Even if it sucks, as long as their is revenue lift, you will keep it until the next solution comes along.

And Algolia has great analytics, so you can actually mesure business value from actual search queries: you can tie a query to a purchase and then run further analysis on that. It’s powerful and doesn’t require any exceptional engineering talent to use.
Totally false. This is like massively overfitting a high-order polynomial regression to your data. The fit looks good enough, then the next data point comes in and breaks in a way the existing model cannot be hacked to account for.

The search results you believed were implicitly tuned to some feedback mechanism slowly experience creep as the customer cohort changes and data distribution changes until before you knew it your management of the search solution is a ceaseless game of whack-a-mole siphoning off engineering resources at a rapidly increasing rate. It’s the same false promise of just having some engineers stand up Elastic Search.

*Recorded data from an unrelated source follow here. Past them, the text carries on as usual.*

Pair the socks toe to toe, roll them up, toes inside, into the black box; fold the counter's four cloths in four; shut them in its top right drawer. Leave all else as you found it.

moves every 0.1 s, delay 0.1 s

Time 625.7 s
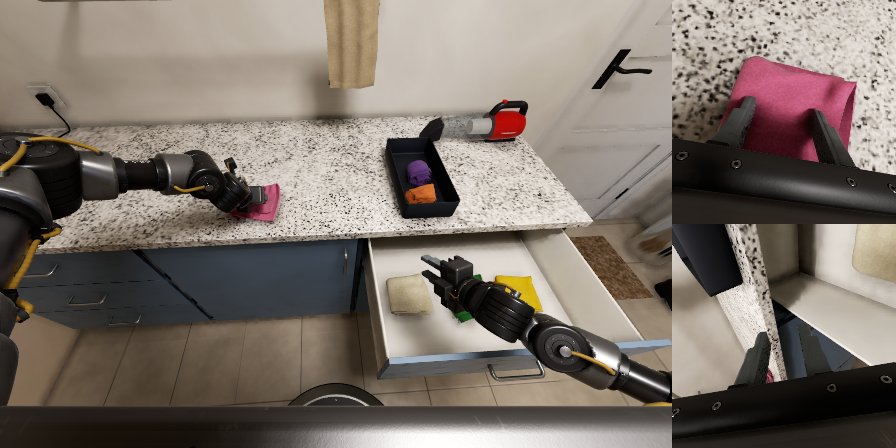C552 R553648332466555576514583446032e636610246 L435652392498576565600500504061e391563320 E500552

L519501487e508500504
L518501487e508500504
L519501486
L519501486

Not all decisions are good decisions, it depends on who makes the call. In most cases, someone ask you to use a solution because it looks/feels better. In this case Algolia showed how fast and how well it could be implemented. Once the person who takes the decision is convinced it will be implemented. It's mostly marketing. Probably less than 1% of all e-commerce websites measures the impact of a decision.
I did say as much in my original post: Algolia and Rekognition are marketed at CTOs and directors of engineering who want to be sold on a magical line item that removes a whole concept area from their concern, especially one associated with the difficulty of hiring and affording good machine learning staff who can work on the problem both pragmatically and theoretically. They want to be sold a story.

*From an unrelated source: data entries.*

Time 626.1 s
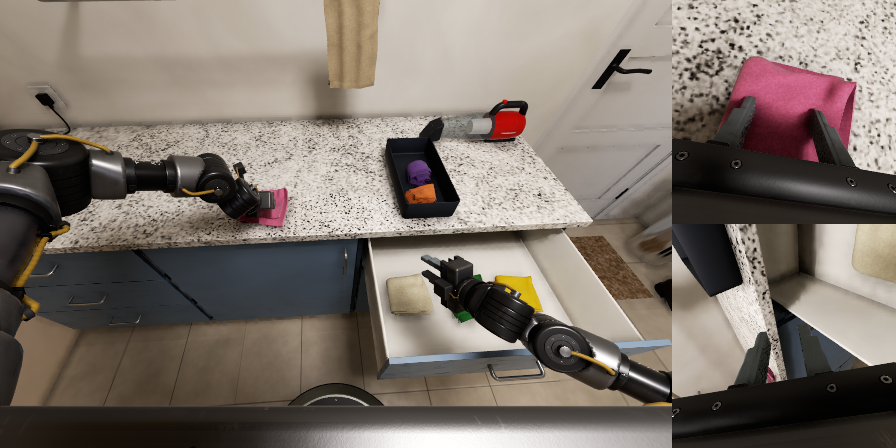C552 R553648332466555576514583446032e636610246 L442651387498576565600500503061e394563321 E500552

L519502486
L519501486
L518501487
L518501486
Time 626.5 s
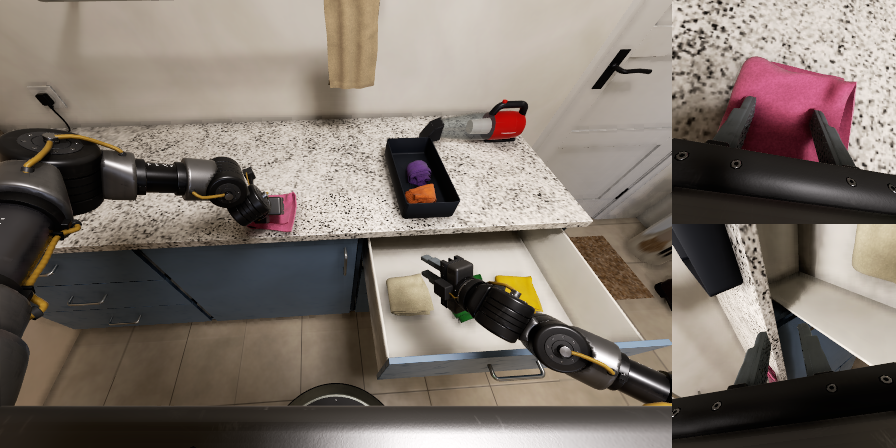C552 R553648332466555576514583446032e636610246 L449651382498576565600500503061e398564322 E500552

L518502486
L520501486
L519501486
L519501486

I will say though that your 1% claim is way off in my experience (which includes 3 medium and large ecommerce companies). These companies employ armies of product managers and analytics staff that measure the shit out of everything from the color of a button to the size of font in a banner display for a discount promo code. These things aren’t usually measured because they find value, rather just to give the appearance of data driven decision making and justify job perpetuity.